Applications span domains where prominent organizations and leaders confront inconsistency: corporate strategy at firms like General Motors, IBM, Apple Inc., Toyota Motor Corporation, and Microsoft; public policy in episodes involving United Nations Security Council, European Union, NATO, World Bank, and International Monetary Fund; and legal practice in cases adjudicated by Supreme Court of the United States, International Court of Justice, European Court of Human Rights, and tribunals such as Nuremberg Trials. Clinical interventions and health messaging draw on research applied in programs by National Health Service, Centers for Disease Control and Prevention, American Psychological Association, Royal Society, and Institute of Medicine. Political communication, media framing, and advocacy leverage dissonance-related strategies in campaigns by parties like Democratic Party (United States), Republican Party (United States), Labour Party (UK), and movements comparable to Black Lives Matter and Women’s suffrage.
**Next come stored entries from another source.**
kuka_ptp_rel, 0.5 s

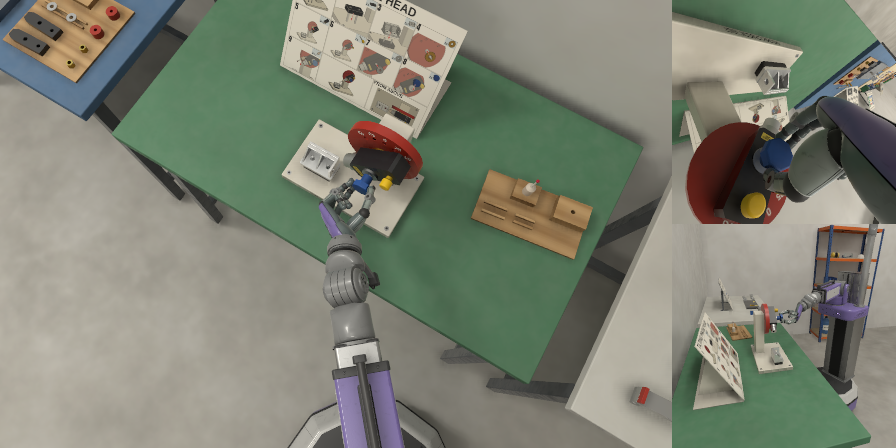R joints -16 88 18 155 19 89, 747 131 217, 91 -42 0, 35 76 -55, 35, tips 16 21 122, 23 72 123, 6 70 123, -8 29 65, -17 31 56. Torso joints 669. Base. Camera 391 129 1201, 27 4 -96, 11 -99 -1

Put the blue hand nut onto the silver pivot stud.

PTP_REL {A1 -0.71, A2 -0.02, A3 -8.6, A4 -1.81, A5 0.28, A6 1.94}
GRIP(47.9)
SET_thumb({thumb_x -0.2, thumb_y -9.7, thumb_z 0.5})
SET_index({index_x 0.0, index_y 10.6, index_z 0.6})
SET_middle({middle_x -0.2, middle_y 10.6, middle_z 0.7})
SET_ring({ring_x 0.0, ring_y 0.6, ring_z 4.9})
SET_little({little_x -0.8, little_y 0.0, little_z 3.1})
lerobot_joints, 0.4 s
Criticisms and alternative explanations

Critiques arise from proponents of Self-perception theory associated with Daryl Bem and from scholars in cognitive neuroscience at MIT, Caltech, Columbia University, University College London, and ETH Zurich who emphasize prediction error and reinforcement learning frameworks advanced by researchers like Wolfram Schultz, Peter Dayan, Karl Friston, David Marr, and Giulio Tononi. Alternative accounts invoke motivated reasoning developed by authors connected to Princeton University, Stanford University, Yale University, and University of Chicago and are debated alongside methodological critiques published in journals affiliated with American Psychological Association, Association for Psychological Science, and publishers such as Oxford University Press and Cambridge University Press.